The objective of this study is therefore to investigate the effect of the e_w term on the simulated structure and motion of TCs based on the fifth-generation Pennsylvania State University–National Center for Atmospheric Research (PSU–NCAR) Mesoscale Model (MM5). The effect of the w_e term will be discussed in a future paper. The model configuration is briefly described in section 2 together with the experiments to be conducted. To demonstrate the significance of the e_w term, a scale analysis of the various terms from the control run is carried out in section 3. The basic results of the experiments are presented in section 4. The mechanisms through which the e_w term modifies the structure and motion of a TC are examined in section 5. The results are then summarized and discussed in section 6.

2. Model and initial conditions

Version 3.4 of MM5 is used in this study, with a coarse domain of 301 × 301 grid points having a grid spacing of 25 km and a two-way interactive inner domain of 109 × 109 grid points having a horizontal resolution of 8.3 km. The terrain height is set to zero and the land-use category is set to the water bodies. The vertical coordinate consists of 21 σ levels: 0.995, 0.98, 0.955, 0.92, 0.88, 0.835, 0.78, 0.72, 0.66, 0.60, 0.54, 0.48, 0.42, 0.36, 0.30, 0.24, 0.18, 0.25, 0.08, 0.045, and 0.015. All experiments are run with ϕ = 20°N. Physical processes include the Betts–Miller cumulus parameterization scheme (Betts and Miller 1993), simple ice explicit moisture scheme, and a high-resolution Blackadar planetary boundary layer scheme (Blackadar 1979) in the coarse-domain and mixed-phase explicit moisture without cumulus parameterization scheme in the inner domain. All the analyses are based on the output of the inner domain.

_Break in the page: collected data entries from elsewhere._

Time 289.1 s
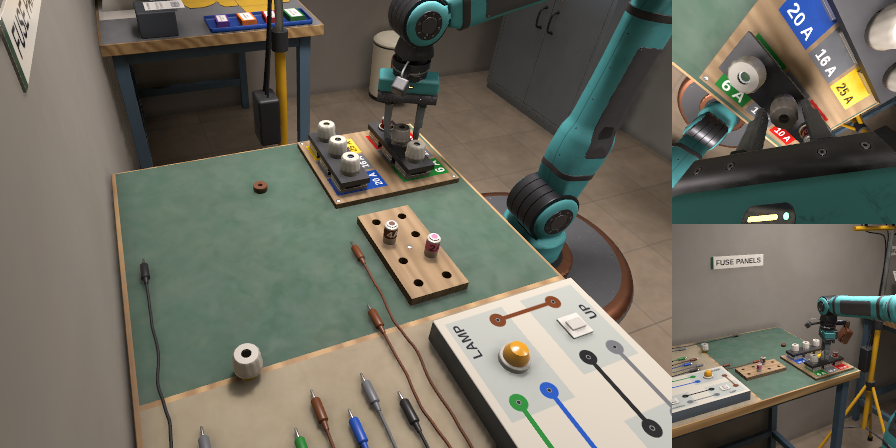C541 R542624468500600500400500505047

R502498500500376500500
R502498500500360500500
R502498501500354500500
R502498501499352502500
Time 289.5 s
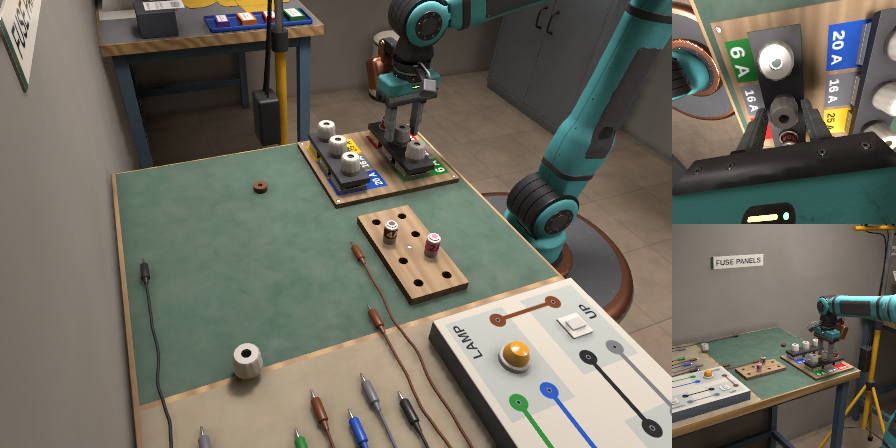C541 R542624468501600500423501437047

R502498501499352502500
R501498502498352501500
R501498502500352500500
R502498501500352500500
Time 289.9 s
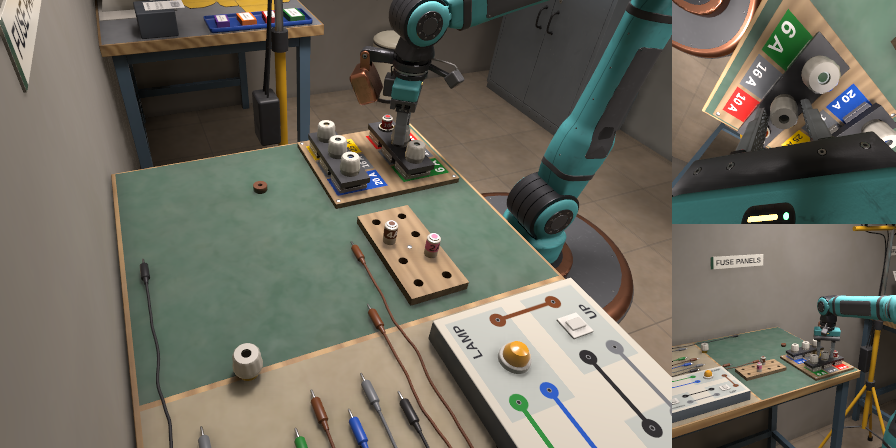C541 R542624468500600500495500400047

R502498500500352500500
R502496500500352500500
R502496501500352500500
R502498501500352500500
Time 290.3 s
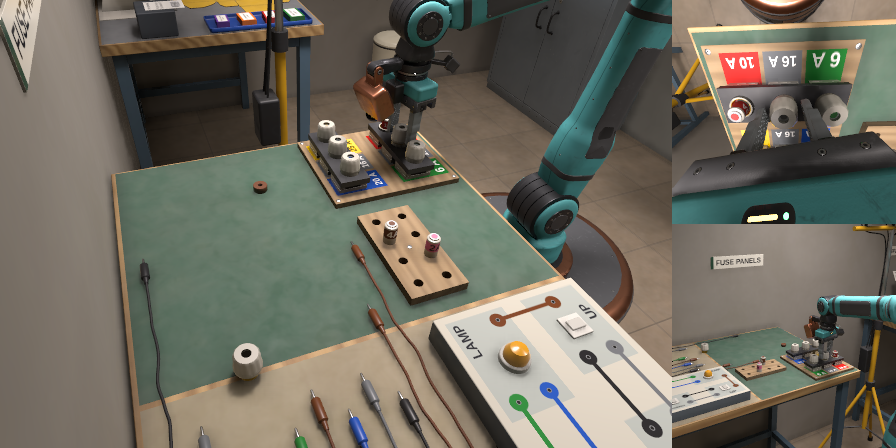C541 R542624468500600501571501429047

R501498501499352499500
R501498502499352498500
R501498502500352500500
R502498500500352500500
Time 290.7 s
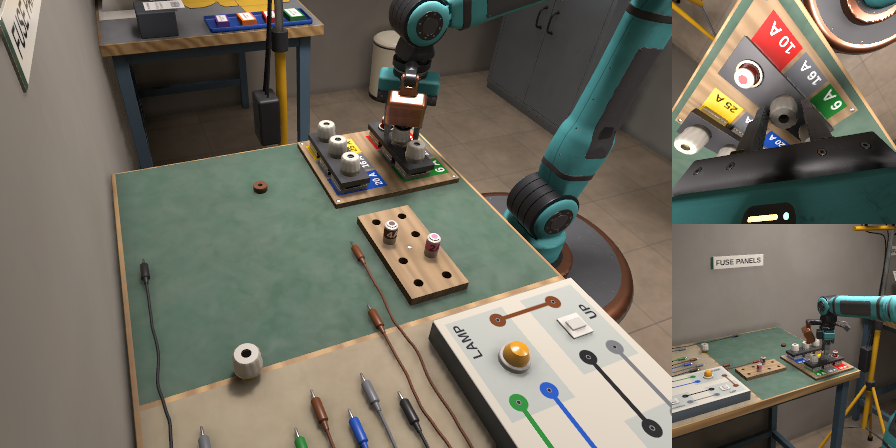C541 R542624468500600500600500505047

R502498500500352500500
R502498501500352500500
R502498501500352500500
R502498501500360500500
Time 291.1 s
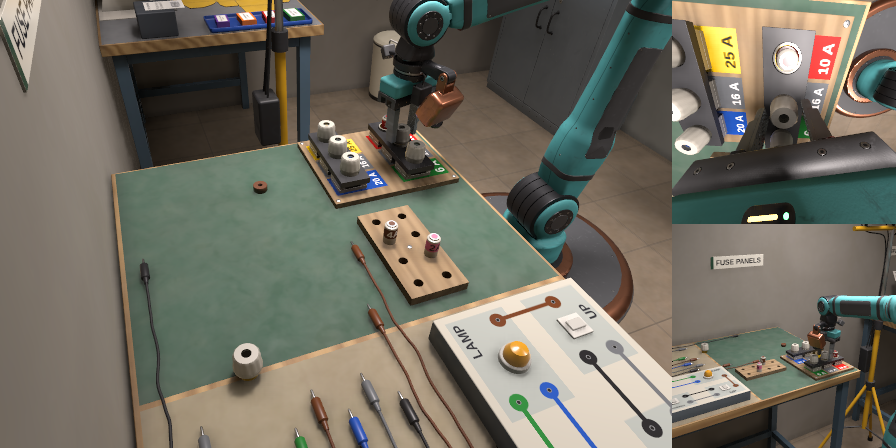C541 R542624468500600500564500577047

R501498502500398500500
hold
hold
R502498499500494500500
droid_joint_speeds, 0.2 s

The initial conditions of all experiments consist of a prespecified vortex and a quiescent atmospheric environment, which are the same as those in Chan et al. (2001). Specifically, the vertical temperature structure of the environment is obtained from the reanalysis data of the European Centre for Medium-Range Weather Forecasts (ECMWF; 0000 UTC 21 September 1990) averaged within 10°–20°N, 135°–155°E. Because the humidity values from the ECWMF reanalysis are too dry for the model TC to grow, these values are set to 90%, 85%, 80%, 50%, 20%, 20%, and 10% at the standard pressure levels from 1000 to 100 hPa, respectively. The geopotential heights at various pressure levels are calculated using the hydrostatic relationship. A TC vortex with a minimum sea level pressure (MSLP) of 980 hPa and a radius of 15 m s⁻¹ winds of 250 km is inserted into the initial fields.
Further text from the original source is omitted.